Here is the full code.
import boto3
import datetime
def lambda_handler(event, context):
client = boto3.client('cloudwatch')
response = client.get_metric_data(
MetricDataQueries=[
{
'Id': 'd1',
'MetricStat': {
'Metric': {
'Namespace': 'cloudwatch',
'MetricName': 'DiskSpaceUtilization',
'Dimensions': [
{
'Name': 'InstanceId',
'Value': '*****************',
'Filesystem': '/****/****'
},
]
},
'Period': 300,
'Stat': 'Maximum',
'Unit': 'Percent'
},
'ReturnData': True
},
],
StartTime=datetime.datetime.utcnow() - datetime.timedelta(seconds=600),
EndTime=datetime.datetime.utcnow(),
ScanBy='TimestampDescending',
MaxDatapoints=60
)
return response
I expect the output as DiskSpaceUtilization - x%.

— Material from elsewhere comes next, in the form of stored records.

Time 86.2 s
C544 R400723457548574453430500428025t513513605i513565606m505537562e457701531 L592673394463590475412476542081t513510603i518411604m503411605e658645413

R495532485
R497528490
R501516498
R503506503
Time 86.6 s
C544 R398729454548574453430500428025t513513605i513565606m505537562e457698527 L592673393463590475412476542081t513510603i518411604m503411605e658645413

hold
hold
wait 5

But currently the output is
"MetricDataResults": [
{
"Id": "d1",
"Label": "DiskSpaceUtilization",
"Timestamps": [],
"Values": [],
"StatusCode": "Complete"
}
],
Filesystem is a separate dimension, change this:
'Dimensions': [
{
'Name': 'InstanceId',
'Value': '*****************',
'Filesystem': '/****/****'
},
]
to this:
'Dimensions': [
{
'Name': 'InstanceId',
'Value': '*****************'
},
{
'Name': 'Filesystem',
'Value': '/****/****'
}
]
and see what you get then (there could be other issues after you fix this one).